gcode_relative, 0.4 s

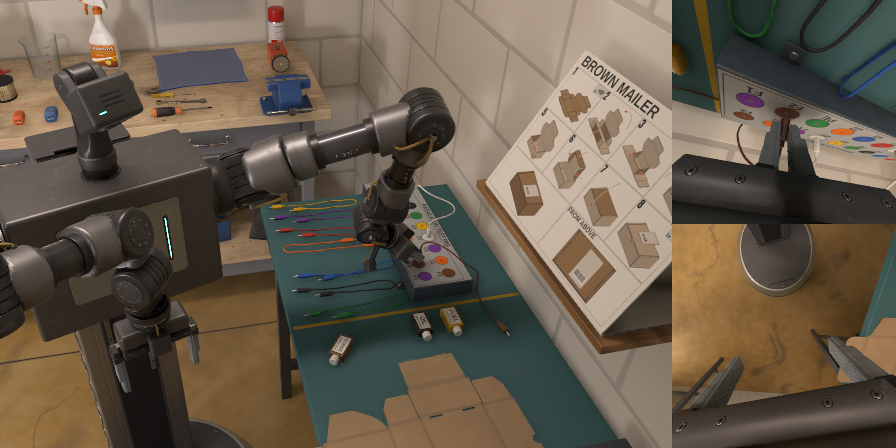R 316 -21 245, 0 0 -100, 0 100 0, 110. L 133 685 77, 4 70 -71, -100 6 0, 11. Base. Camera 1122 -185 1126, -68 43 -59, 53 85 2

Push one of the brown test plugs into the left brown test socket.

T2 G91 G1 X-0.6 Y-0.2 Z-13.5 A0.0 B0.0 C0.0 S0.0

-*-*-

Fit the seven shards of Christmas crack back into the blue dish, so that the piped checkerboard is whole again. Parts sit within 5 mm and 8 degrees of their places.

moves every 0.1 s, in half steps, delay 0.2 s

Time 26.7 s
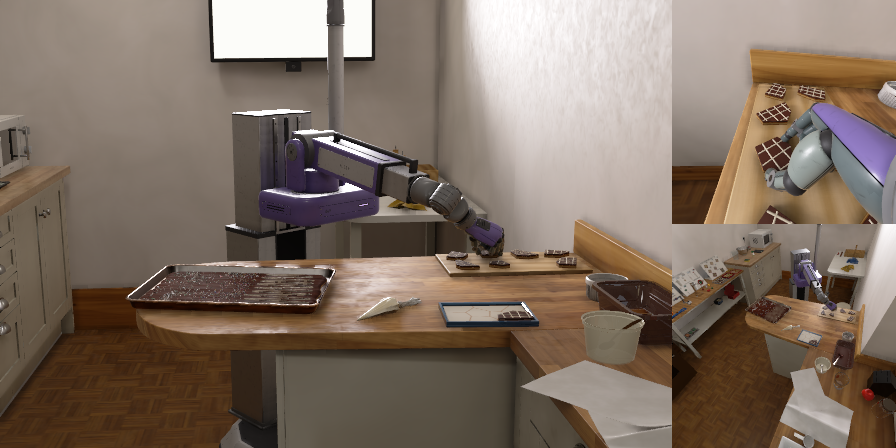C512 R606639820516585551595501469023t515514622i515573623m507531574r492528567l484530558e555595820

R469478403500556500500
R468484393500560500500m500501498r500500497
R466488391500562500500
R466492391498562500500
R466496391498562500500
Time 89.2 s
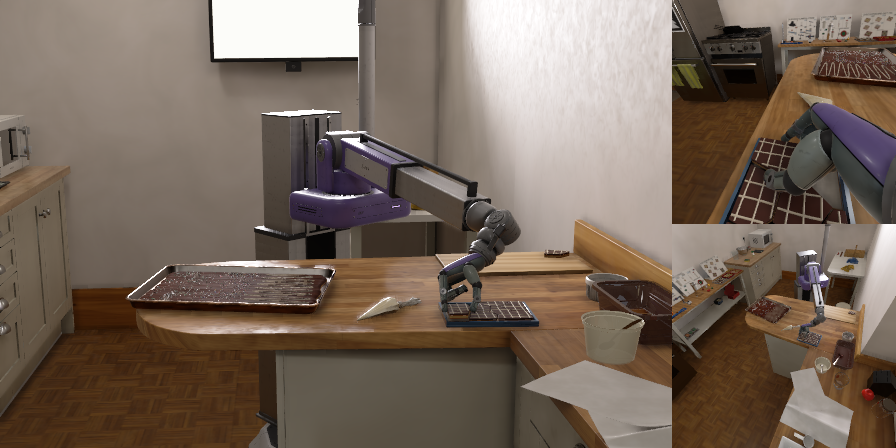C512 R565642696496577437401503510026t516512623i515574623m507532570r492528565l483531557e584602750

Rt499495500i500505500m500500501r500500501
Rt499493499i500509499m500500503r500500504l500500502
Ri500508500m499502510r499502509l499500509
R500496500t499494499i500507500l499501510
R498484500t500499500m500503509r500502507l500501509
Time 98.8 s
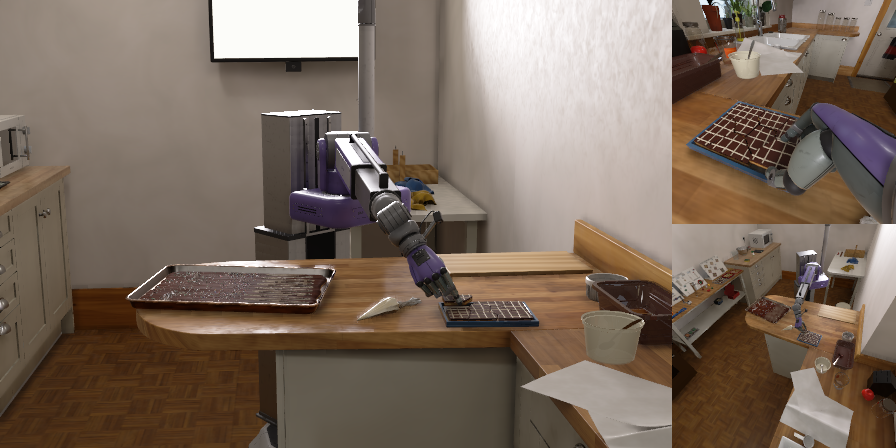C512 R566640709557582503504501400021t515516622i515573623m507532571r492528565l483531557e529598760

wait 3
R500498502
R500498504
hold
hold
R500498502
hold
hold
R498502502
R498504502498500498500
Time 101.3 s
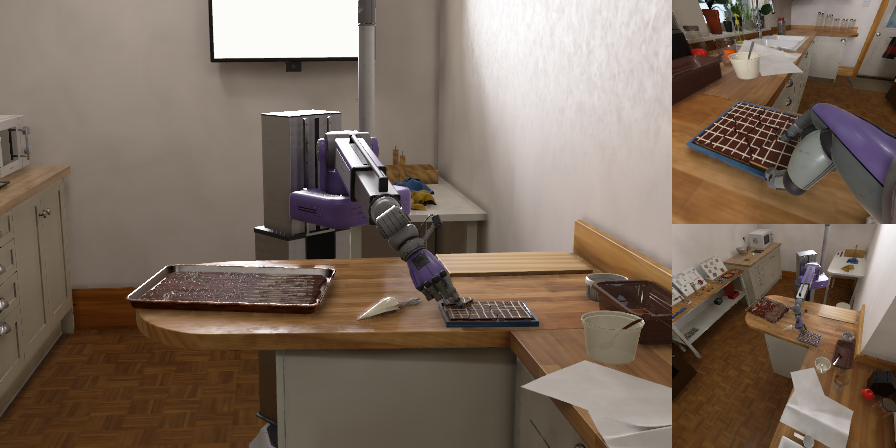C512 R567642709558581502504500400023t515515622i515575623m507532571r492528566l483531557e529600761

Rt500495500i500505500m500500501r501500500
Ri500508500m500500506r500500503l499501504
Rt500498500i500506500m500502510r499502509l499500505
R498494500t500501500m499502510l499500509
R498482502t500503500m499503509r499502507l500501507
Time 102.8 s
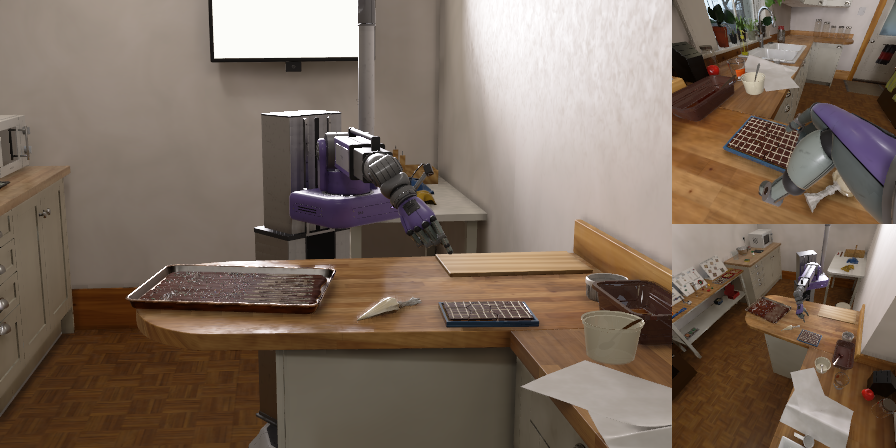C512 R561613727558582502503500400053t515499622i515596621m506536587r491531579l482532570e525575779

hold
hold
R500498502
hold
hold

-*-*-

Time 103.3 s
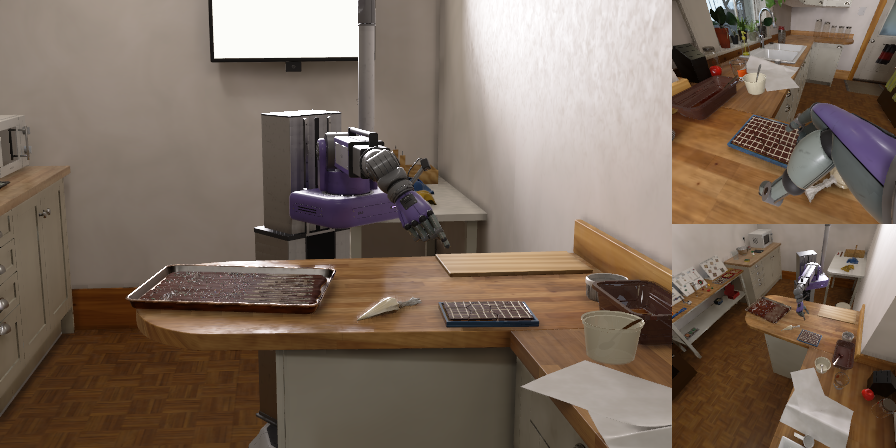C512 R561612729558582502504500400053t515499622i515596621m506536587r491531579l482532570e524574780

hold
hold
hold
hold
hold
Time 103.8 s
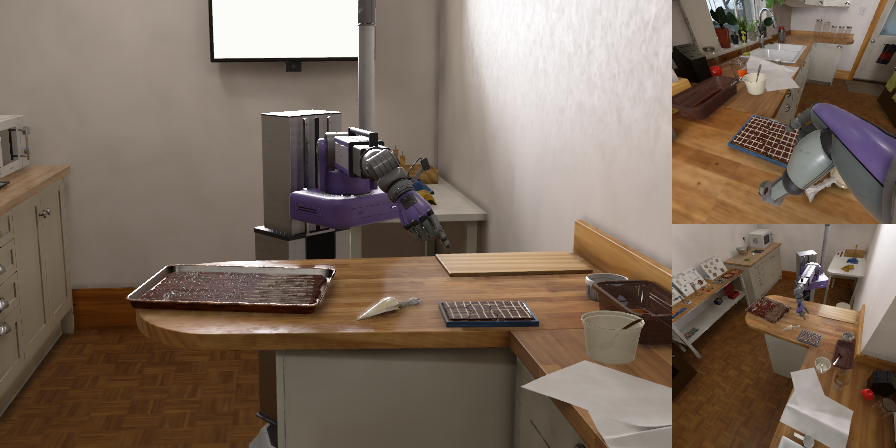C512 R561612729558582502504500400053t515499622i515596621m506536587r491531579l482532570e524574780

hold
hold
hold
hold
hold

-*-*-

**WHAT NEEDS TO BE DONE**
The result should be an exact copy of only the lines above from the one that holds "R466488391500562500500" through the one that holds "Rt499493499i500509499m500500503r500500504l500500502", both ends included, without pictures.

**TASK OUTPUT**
R466488391500562500500
R466492391498562500500
R466496391498562500500
Time 89.2 s
C512 R565642696496577437401503510026t516512623i515574623m507532570r492528565l483531557e584602750

Rt499495500i500505500m500500501r500500501
Rt499493499i500509499m500500503r500500504l500500502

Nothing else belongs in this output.